Desde comienzos de octubre se han registrado cerca de 230 ataques con armas de fuego, cuchillos y coches. Más de 150 se registraron en Cisjordania. Hay cientos de heridos y 29 israelíes han sido asesinados, pero también han muerto más de 180 palestinos, la mayoría de ellos, abatidos tras el ataque, y miles resultaron heridos en los enfrentamientos.

Médicos y paramédicos del Ejército aseguran que el tratamiento se realiza siempre teniendo en cuentas las heridas más graves, independientemente de quién se trate.

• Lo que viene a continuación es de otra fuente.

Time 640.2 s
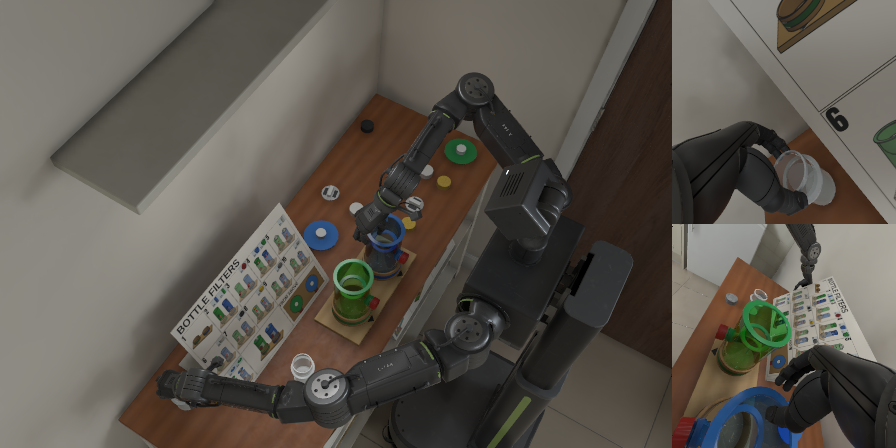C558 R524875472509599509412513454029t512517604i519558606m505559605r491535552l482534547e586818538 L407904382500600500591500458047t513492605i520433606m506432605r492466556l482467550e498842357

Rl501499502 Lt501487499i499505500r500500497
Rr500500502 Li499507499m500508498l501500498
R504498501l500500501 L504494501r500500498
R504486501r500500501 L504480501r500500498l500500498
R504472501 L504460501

El servicio de emergencias judío, sin embargo, no procede de la misma forma. “Nosotros hemos instruido a nuestros voluntarios que primero tienen que tratar a la víctima, asegura el director de la organización Jehuda Meshi Sahav. “Aun cuando el asesino esté herido grave o su vida corra peligro, se trata primero a la víctima, aunque sus heridas sean leves o de mediana gravedad”.

De esta forma siguen su “lógica moral“, asegura este judío de fuertes creencias religiosas. Y agrega: “Si pudiera, me mataría a mí también aunque lo estoy tratando. Quiere ser shahid (mártir) y morir”.

La diferencia no tiene nada que ver con la confesión religiosa, agrega en una entrevista con el portal de noticias ynet. Él sólo diferencia entre agresores y víctimas, sin importar su creencia religiosa.

“Es un acto de enorme fuerza psicológica tratar a un terrorista herido”, comenta la militar Rokach, que siempre porta su arma reglamentaria consigo. “Para el soldado es también muy duro”, agrega. “Hay imágenes que a uno nunca se le van de la cabeza”, insistió.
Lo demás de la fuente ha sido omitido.